Jurassic World Dominion
I imagine Steven Spielberg hearing the pitch for “Jurassic World Dominion” from Colin Trevorrow and Emily Carmichael, and just nodding in approval. Maybe he pondered what he was thinking, maybe he just thought, “Why not? Let’s just go for it.” Whatever it was, “Dominion” was the result, and it’s the most batshit insane movie he’s lended his name to since “Gremlins 2: The New Batch.” That doesn’t mean it’s anywhere near that good, however.
After 2018’s “Fallen Kingdom,” I wrote about how the “Jurassic” franchise seemed to represent Spielberg giving into an itch to make B-level genre movies that some of the other filmmakers from his generation cut their teeth on. Knowing he could never possibly top the critical success of his 1993 original, he used the sequels to make big, dumb monster movies that sometimes delivered interesting ideas, but were little more than an excuse to pad his coffers while giving audiences dinosaur action to watch. If it wasn’t clear with “The Lost World” and “Jurassic Park III,” it’s absolutely crystallized when you watch the “Jurassic World” movies, with “Dominion” being the most brazen example of this. You can’t help but admire the hustle, in a way.
The ending of “Fallen Kingdom” pointed to something I loved the idea of from the second it seemed possible in these films- dinosaurs on the mainland, affecting the ecology of Earth that we’ve built, and the chaos that could ensue. I suppose it’s inevitable that “Dominion” doesn’t really deal with that throughout its entire 146-minute running time, but I’m not going to lie- the ways it does are so bizarre and ridiculous I couldn’t help but love it. Dinosaur poachers, underground Dino-fighting. Dinosaur trafficking. There’s a scene here that’s like a dinosaur-laden Mos Eisley cantina, and I’m not going to lie- it was heaven. Bring. It. On.

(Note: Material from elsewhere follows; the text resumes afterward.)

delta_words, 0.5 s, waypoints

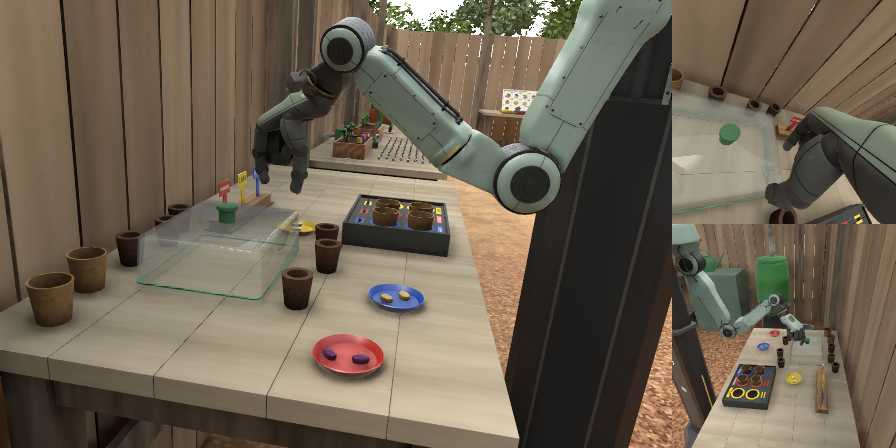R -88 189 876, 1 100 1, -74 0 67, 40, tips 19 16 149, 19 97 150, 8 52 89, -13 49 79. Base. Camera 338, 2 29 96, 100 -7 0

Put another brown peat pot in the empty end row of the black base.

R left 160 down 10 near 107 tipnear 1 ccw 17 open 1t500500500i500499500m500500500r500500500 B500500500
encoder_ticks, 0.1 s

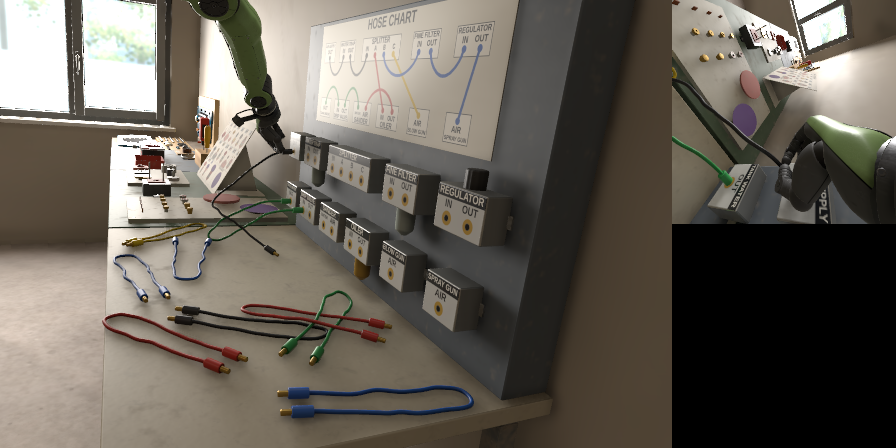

I don’t even know where to begin in explaining the story of this film, because honestly, there are few blockbusters with less structural shape in recent memory. Here’s what you need to know: Blue the velociraptor had a kid; Owen (Chris Pratt) and Claire (Bryce Dallas Howard) adopted Maisie Lockwood (Isabella Sermon), the clone “granddaughter” from “Fallen Kingdom”; Dr. Alan Grant (Sam Neill) is still digging up fossils; Dr. Ellie Sattler (Laura Dern) is studying a locust outbreak that threatens our food supply; and Dr. Ian Malcolm (Jeff Goldblum) is working for our latest megalomaniac billionaire (Campbell Scott, only doing the second most comedically absurd riff on Steve Jobs I’ve seen in the past eight months) who thinks they can harness the power of genetic science for their own purposes. Eventually, they all end up at a sanctuary/scientific campus in Europe, where dinosaur mayhem goes up to 11.
The movie doesn’t make a lick of narrative sense, but Trevorrow has some absolutely beautiful images in store for us. Owen riding with dinosaurs in a snowy plain at the beginning. Claire trying to hide from a dinosaur that looks like a giant sloth. Triceratops’s in the sunset. Some apocalyptic images when the sanctuary seems in peril. This film continues the striking visuals of beautiful and horror from “Fallen Kingdom” when it isn’t aping sequences from previous films in the franchise, or other films. When Owen and Claire are in Malda for one of the more ridiculous sequences in the film, the way it unfolds feels like a Jason Bourne film, and honestly? I loved every crazy minute of it. Yes, it should matter that a film has an internal logic, but there’s something to be said for just letting things rip. I get it if you can’t forgive this film it’s logical sins, though; again, I’m not going to pretend this is good filmmaking- it’s just maximalist filmmaking, which honestly feels like the way this franchise should go out.
As a kid, I remember the dinosaur exhibit that made the rounds around the country, and instilled in many of us a sense of imagination of what those monsters were like. On the other side, we had “The Flinstones,” which showed man living with dinosaurs in a wholly ridiculous, sitcom manner. I didn’t watch “The Land Before Time” or “Fantasia,” with its powerful “Rite of Spring” sequence, when I was a kid. “Jurassic Park,” though, has been a staple of my pop culture for 2/3s of my life, and it tapped into those memories of the exhibit that still exist. Five films later, and the wonder of dinosaurs on-screen has been replaced by pulpy, ridiculous adventures that test the idea of smart characters doing stupid things like few film franchises do. The only sense of awe I have towards it is how I’m still a sucker for every minute of it.